Una tormenta inesperada cayó sobre Millonarios justo cuando el equipo encara la recta final del campeonato. El arquero titular, Diego Novoa, fue sancionado por el Comité Disciplinario de la Dimayor tras un incidente ocurrido el pasado 14 de marzo, en un hecho que podría dejarlo fuera por lo que resta de la competencia.
La decisión, que comenzará a regir desde la próxima fecha frente al América de Cali, se origina en la denuncia presentada por Boyacá Chicó. Según la resolución oficial, Novoa habría agredido al jugador Jacobo Pimentel en el túnel del estadio La Independencia, al término del compromiso disputado en Tunja.
El caso no solo generó polémica por la gravedad de la acusación, sino también por la presencia de un testigo clave: el Secretario de Gobierno de la ciudad, quien respaldó la versión de los hechos consignada en el informe disciplinario. La situación terminó inclinando la balanza en contra del guardameta, cuya ausencia ahora representa un duro golpe para el conjunto ‘embajador’.
Ante este panorama, el técnico Fabián Bustos se verá obligado a reconfigurar su esquema en un momento crítico. La responsabilidad recaerá sobre el uruguayo Guillermo de Amores, quien no ha logrado consolidarse en el equipo y tendrá que asumir la titularidad en partidos decisivos.
Los números no juegan a su favor.
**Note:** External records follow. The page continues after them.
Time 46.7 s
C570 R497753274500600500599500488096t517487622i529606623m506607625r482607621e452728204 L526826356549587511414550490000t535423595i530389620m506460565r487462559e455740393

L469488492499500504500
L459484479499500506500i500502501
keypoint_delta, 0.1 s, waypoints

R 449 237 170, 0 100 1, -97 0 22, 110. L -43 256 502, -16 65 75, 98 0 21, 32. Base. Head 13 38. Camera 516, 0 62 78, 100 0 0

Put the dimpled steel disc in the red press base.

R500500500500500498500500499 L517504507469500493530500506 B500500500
De Amores apenas ha disputado un encuentro en la presente temporada —precisamente el mismo partido ante Boyacá Chicó— en el que recibió dos goles. En su historial con el club suma siete apariciones, 13 anotaciones en contra y solo una portería en cero, estadísticas que siembran dudas en la hinchada azul.
Con compromisos clave en el horizonte, como el duelo ante Deportes Tolima (fecha 18) y la visita a Alianza Valledupar (fecha 19), Millonarios deberá reinventarse sin una de sus piezas más importantes. A esto se sumarían tres partidos adicionales en fases definitivas, lo que convierte la sanción en un problema de largo alcance.
Más allá de lo deportivo, el episodio deja abierta la discusión sobre la conducta de los jugadores fuera del terreno de juego y el impacto que estos hechos pueden tener en el rendimiento colectivo. Mientras tanto, en Millonarios, el margen de error se reduce y la presión aumenta en un momento donde cada punto es vital.